Hi, I'm using this MOSFET.

http://www.vishay.com/docs/68998/si4174dy.pdf

My circuit is as follows:

Drain: +12V
Source: [MOSFET] -> [8 ohm resistor] -> [Ground]
Gate: +5V

My power supply is supposed to be rated to 22A, but that resistor should only be pulling 1.5A. Here is the problem, when I apply +5V to the gate of the MOSFET (I measure about 4.93V on the gate, relative to ground), the drop over the 8 ohm resistor is only 3V. If I put a 1k ohm resistor, I get the same thing. I'm not sure what's going on! Shouldn't the voltage over the resistor be nearly 12V+?

A picture of my circuit is attached.

Please advise,
Thanks,
Matt

 

The problem is that the resistance on the source terminal causes Vgs to drop to the threshold of the MOSFET.

Then your MOSFET dissipates a lot of power.

If you want to limit current, then put the resistor between +V and the load. Use the MOSFET to sink current from the load. If you want to know what kind of current the load is drawing, use a small resistor (0.1 Ohms to 0.5 Ohms) between the drain terminal of the MOSFET and ground.

 

Damn. I completely understand. I read the source and it's +3V, and my gate is at +5V, then my Vgs is +2V, not +5V...

I'm not sure what you mean by limit current... I need each MOSFET to source 1A to the resistor. It will be controlled by PWM. The final design will have +24V power supply, and 8 ohm resistors, so 1 amp should be feasible.

So I should have, as far as drain and source go, this order:

[V+] -> [Load] -> [MOSFET Drain] -> [MOSFET] -> [MOSFET Source] -> [GND], that way Vgs is always referenced to GND, not the voltage over a resistor.

So the only way to fix my circuit, I believe, is to glue my MOSFETS upside down, then solder wires from it to the PCB...

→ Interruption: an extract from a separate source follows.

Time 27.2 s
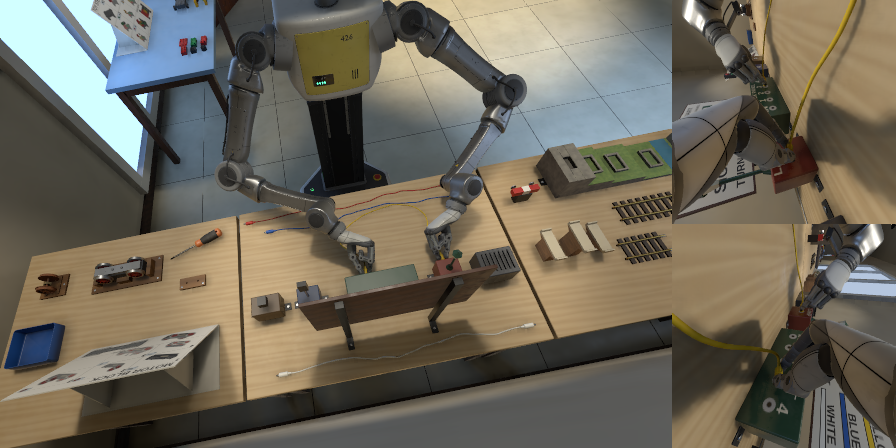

There will be another iteration eventually.

Matt

 

Forgot to ask you, SgtWookie, know of any better ways to fix this mistake?

Matt

 

If for some reason you want the resistor to be between the source and GND, then you will need a MOSFET gate driver IC to drive the MOSFET.

 

You can't turn those MOSFETs upside-down; they are N-channel and have a body diode.

Since you have your load on the source terminal, you need a high-side driver that will reference your gate voltage to the source voltage instead of gate to board ground.

If you went to a P-channel MOSFET, you would then need a driver circuit that can reach your 24v V+ to turn the gate off, and from 24v-5v to 24v-10v to turn it on.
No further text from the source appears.